Safety flaring: flaring to ensure the safe performance of operations conducted at the production site (emergency shutdown, safety-related testing, etc.).
Scope 1 GHG emissions: direct emissions of greenhouse gases from sites or activities that are included in the scope of reporting for climate change-related indicators. Direct biogenic CO2 emissions are excluded from Scope 1 and reported separately.
Scope 2 GHG emissions: indirect emissions attributable to brought-in energy (electricity, heat, steam), net from potential energy sales, excluding purchased industrial gases (H2). If not stated otherwise, TotalEnergies reports Scope 2 GHG emissions according to the market- based method defined by the GHG Protocol.
Scope 3 GHG emissions: other indirect emissions. If not stated otherwise, TotalEnergies reports Scope 3 GHG emissions, category 11, which correspond to indirect GHG emissions related to the use of energy products by customers, i.e. from their combustion to obtain energy. The Company follows the oil & gas industry reporting guidelines published by IPIECA, which comply with the GHG Protocol methodologies. In order to avoid double counting, this methodology accounts for the largest volume in the oil, biofuels and gas value chains, i.e. the higher of the two production volumes or sales to end customers. For TotalEnergies, in 2022, the calculation of Scope 3 GHG emissions for the oil and biofuels (7) value chains considers products sales (higher than production) and for the gas value chain, marketable gas production (higher than gas sales either as LNG or as part of direct sales to B2B/B2C customers). A stoichiometric emission (oxidation of molecules to carbon dioxide) factor is applied to these sales ro production to obtain an emission volume.
Upstream oil and gas activities: the Company’s upstream oil and gas activities include the oil and gas exploration and production activities conducted by the Exploration & Production and Integrated Gas, Renewables & Power segments. They do not include power generation facilities based on renewable sources or natural gas such as combined- cycle natural gas power plants.
Water consumption: volume of water (fresh, brackish or sea water) taken that is not discharged into the environment or to a third party.

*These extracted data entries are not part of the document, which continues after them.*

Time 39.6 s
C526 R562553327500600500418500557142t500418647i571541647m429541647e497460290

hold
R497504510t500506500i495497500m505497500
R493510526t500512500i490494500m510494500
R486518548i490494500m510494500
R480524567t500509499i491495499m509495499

Waste: all waste is counted, with the exception of drilling debris, mining cuttings and polluted soil at inactive sites, which are counted separately.
(7) The abatement rates applied to the emissions of biofuels compared to equivalent fossil fuels are in line with the minimums required by European regulations (REDII). An average value of approximately -55% is used in the calculation of the carbon intensity indicator.
One MAESTRO (Management and Expectations Standards Toward Robust Operations): the Company’s operational Health, Safety, Environment and Societal reference framework. This reference framework applies to companies controlled exclusively by TotalEnergies with the following exceptions: subsidiaries acquired for less than three years ago and subsidiaries covered by an audited reference framework of their own, namely Hutchinson (RC), Zeeland Refinery (RC), Polyblend (RC), Sobegi (RC), Synova (RC), Saft Groupe (iGRP), TEP Barnett (iGRP) and SunPower (iGRP).